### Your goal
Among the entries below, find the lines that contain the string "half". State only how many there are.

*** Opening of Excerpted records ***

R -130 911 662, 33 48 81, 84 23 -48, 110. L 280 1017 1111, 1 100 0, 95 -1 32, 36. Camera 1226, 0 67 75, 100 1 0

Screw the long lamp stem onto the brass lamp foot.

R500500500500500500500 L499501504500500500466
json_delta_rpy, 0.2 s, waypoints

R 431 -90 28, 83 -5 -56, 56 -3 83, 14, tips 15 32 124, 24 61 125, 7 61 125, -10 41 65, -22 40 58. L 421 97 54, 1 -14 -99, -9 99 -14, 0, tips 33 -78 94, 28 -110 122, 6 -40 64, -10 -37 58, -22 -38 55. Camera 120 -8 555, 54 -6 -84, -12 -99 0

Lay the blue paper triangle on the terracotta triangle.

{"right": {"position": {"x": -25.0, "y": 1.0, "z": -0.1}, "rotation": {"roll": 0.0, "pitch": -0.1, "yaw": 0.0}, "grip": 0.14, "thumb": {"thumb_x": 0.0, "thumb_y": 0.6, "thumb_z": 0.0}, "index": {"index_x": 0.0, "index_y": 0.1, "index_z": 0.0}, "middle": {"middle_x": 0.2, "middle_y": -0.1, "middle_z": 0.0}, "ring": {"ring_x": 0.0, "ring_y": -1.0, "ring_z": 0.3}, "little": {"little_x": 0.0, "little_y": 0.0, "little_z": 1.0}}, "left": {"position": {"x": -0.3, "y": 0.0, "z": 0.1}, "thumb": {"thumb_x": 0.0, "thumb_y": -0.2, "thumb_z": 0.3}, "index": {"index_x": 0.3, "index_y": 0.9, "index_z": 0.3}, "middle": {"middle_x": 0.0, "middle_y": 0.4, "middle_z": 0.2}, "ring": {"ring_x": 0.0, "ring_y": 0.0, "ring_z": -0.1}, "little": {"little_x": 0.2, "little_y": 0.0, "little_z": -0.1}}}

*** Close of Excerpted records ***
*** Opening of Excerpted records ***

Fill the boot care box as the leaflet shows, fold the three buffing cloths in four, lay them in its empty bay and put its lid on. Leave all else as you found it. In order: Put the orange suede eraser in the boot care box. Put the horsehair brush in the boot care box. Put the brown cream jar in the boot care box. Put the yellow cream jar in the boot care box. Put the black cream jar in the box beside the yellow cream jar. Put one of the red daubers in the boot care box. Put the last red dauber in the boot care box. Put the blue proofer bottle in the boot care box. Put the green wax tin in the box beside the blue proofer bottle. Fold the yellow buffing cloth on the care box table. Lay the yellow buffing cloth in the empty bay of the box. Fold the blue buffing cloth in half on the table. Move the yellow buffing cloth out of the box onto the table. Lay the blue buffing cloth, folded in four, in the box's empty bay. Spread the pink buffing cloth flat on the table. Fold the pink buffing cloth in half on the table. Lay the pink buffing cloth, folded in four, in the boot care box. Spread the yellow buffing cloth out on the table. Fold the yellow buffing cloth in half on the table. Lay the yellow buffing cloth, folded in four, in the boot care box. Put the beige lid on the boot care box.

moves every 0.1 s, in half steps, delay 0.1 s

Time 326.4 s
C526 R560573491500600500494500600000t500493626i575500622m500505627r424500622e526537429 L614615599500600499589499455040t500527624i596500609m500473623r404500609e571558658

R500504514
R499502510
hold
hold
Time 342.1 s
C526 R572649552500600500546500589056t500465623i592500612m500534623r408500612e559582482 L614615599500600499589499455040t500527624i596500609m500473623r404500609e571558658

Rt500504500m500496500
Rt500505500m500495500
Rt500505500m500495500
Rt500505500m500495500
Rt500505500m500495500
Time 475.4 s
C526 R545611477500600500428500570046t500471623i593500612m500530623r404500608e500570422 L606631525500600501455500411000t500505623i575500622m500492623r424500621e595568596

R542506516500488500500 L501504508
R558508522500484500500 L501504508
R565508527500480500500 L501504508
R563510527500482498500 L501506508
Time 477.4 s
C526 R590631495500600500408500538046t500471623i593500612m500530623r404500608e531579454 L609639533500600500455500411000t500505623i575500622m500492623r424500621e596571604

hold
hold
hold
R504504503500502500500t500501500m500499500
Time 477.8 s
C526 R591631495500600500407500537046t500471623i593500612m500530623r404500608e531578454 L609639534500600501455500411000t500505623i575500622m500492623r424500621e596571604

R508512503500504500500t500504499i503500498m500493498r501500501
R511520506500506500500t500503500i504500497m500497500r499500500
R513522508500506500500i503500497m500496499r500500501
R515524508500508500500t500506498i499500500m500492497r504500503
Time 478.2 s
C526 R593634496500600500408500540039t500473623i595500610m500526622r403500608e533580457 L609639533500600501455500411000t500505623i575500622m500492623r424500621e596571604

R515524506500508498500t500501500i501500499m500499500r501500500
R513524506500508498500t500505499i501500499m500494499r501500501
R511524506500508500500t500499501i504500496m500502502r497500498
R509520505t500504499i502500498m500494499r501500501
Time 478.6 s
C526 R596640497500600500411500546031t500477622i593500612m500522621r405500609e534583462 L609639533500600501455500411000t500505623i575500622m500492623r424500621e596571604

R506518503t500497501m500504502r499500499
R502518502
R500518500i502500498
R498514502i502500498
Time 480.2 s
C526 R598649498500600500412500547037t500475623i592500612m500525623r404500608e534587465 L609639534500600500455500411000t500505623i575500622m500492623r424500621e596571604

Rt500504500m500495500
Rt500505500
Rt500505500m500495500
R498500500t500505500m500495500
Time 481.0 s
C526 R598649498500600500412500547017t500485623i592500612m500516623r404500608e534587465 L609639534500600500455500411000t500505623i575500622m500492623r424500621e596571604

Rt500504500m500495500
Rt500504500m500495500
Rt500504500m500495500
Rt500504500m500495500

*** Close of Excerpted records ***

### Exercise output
2